Vinieron aún tiempos buenos. Volvía al campo en cuanto la facultad me lo permitía. Un fin de semana largo. Las vacaciones por supuesto. La cocina volvió a colmarse. Era habitual encontrar a mis hermanas con sus críos. Mi madre ejerció la abuelitud con idéntica precisión que su maternidad, pero con más disfrute. La he visto besar a mis sobrinos, acunarlos. Hasta contarles un cuento en alguna oportunidad. Mis hermanas (ya sabés que para mí siempre fueron un colectivo) la miraban arrobadas. Quizás ellas también padecieron de falta de piel. Jamás, por supuesto, lo charlamos. A mí me parecía que como ellas habían optado por el mismo modelo femenino tenían lo que yo no. Era llegar y descargar el bebé de turno (siempre había alguno) en los brazos de mi madre. Yo experimentaba una suerte de celos. Ellas podían sanar su hambre materna a través de sus hijos. Como una transfusión. Los arrumacos destinados a sus hijos regresaban a ellas. Esa cocina volvió a ser una fiesta. Labores, fragancias, olor a leche, juegos, risas. Papá seguía leyendo el diario aunque ya no encendía los faroles. La luz eléctrica nos había privado de su magia. La abuela, en cambio, no les daba mucho corte a esa infinidad de bisnietos que ella casi había planificado. Se parecía a mí. Yo me parecía a ella. Seguía recorriendo los corrales, se ocupaba de la huerta asistida por algún peón, vigilaba los frutales. Pero ya no contaba historias. Ella, antes tan parlanchina, ya casi no hablaba. Como si el flujo vital hubiera retornado a mi madre a quien se veía más plena que nunca. Seguía bella. La madurez la trataba con respeto. A mis ojos, bella entre las bellas.
Creo que mi abuela comenzó a envejecer luego de mis primeras fiebres. Algo me pasó a mí, algo le pasó a ella. Su cuerpo acompañó el proceso. Adelgazó, perdió varios centímetros. Quizá porque ya no caminaba con la espalda tan derecha. Cada retorno semanal (aún estaba en San Pedro) me confirmaba que disminuía su esplendor. Intolerable.
Interrumpí esta charla porque vino Juani. Trajo bizcochos de grasa y yo puse agua hervir. La presencia de mi hermano sí ameritaba un mate. Nos recuerdo chiquitos turnándonos para sorber de la misma bombilla. Seguramente nos sentíamos grandes. No me recuerdo compartiendo mates con mi madre. Sí la veo cebándole a mis hermanas. Y a mi padre por supuesto. Ellas, dulce. Él, amargo. Pronto Juani y yo abandonamos el azúcar. Pobre Juani, tan goloso. Un posicionamiento.

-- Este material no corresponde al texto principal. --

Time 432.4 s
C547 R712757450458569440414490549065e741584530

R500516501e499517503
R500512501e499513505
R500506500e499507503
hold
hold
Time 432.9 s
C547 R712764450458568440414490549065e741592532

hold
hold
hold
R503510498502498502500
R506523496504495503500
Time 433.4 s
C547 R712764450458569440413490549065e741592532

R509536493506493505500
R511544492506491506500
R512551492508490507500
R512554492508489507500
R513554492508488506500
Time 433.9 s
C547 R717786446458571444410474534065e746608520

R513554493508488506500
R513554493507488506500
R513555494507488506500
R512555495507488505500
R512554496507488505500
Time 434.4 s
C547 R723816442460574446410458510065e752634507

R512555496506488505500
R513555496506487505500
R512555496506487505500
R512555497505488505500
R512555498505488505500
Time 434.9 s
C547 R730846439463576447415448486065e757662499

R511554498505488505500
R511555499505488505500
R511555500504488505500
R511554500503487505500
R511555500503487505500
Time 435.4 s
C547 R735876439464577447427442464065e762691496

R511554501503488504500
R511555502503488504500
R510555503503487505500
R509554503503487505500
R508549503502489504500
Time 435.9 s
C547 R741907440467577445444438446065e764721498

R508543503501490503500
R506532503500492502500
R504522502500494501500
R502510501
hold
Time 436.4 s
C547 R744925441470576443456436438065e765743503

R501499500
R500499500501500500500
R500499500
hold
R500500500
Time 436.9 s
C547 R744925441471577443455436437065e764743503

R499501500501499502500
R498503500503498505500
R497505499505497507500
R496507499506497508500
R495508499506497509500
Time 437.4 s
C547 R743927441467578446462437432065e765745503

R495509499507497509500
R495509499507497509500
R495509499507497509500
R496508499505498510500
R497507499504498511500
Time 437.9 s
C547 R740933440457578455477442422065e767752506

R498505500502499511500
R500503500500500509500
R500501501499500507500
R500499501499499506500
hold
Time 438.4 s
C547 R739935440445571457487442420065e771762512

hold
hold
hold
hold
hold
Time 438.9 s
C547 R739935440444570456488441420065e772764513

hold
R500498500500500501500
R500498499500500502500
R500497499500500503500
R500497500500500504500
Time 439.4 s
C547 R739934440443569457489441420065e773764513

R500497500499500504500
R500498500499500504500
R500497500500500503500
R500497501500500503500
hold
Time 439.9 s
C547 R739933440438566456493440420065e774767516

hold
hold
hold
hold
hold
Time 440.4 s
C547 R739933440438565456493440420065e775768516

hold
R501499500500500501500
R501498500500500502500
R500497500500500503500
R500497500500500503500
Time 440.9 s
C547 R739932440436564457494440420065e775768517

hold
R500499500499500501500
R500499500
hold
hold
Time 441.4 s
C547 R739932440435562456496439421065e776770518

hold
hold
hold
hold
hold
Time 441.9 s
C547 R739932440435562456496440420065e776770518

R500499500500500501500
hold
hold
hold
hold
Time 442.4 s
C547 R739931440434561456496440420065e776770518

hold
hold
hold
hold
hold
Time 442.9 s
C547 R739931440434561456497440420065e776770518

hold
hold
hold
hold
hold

Mis padres murieron en un accidente de tránsito hace ya casi cinco años. Estaban yendo a San Pedro porque mi madre tenía turno con el médico. Ella, tan remisa a esas prácticas, se había decidido. Una tremenda tos. Yo estaba en el campo. Los vi salir en la camioneta 4x4 que había reemplazado al Rastrojero. Roja también. Le ofrecí acompañarla, sin embargo, se resistió. Impensable que alguien más la viera en enagua. Ya te conté que mi padre era un eximio conductor. Pero un camión pinchó una goma y los embistió de frente. Murieron en el instante. Tardé mucho en poder asimilarlo. Como un niño para el que no entra en su esfera de posibilidades que sus padres puedan morir. Recordé la frase de la abuela hay generaciones que solo sirven para generar otra. Reflexiono, ahora, sobre ese comentario tan descalificador. ¿Mis padres solo cobraban relevancia en función de la vida que nos habían dado? ¿Hubiéramos podido funcionar todos sin ellos? ¿Solo óvulos y esperma? No lo creo. Mi madre, tan silenciosa, al irse dejó la casa en silencio. La vida se retiró de nuestra cocina. Ya no vinieron mis hermanas ni sus hijos. Juani estaba casado, quedamos mi abuela y yo. Yendo y viniendo, yo. La abuela, por primera vez en su poblada vida, sola.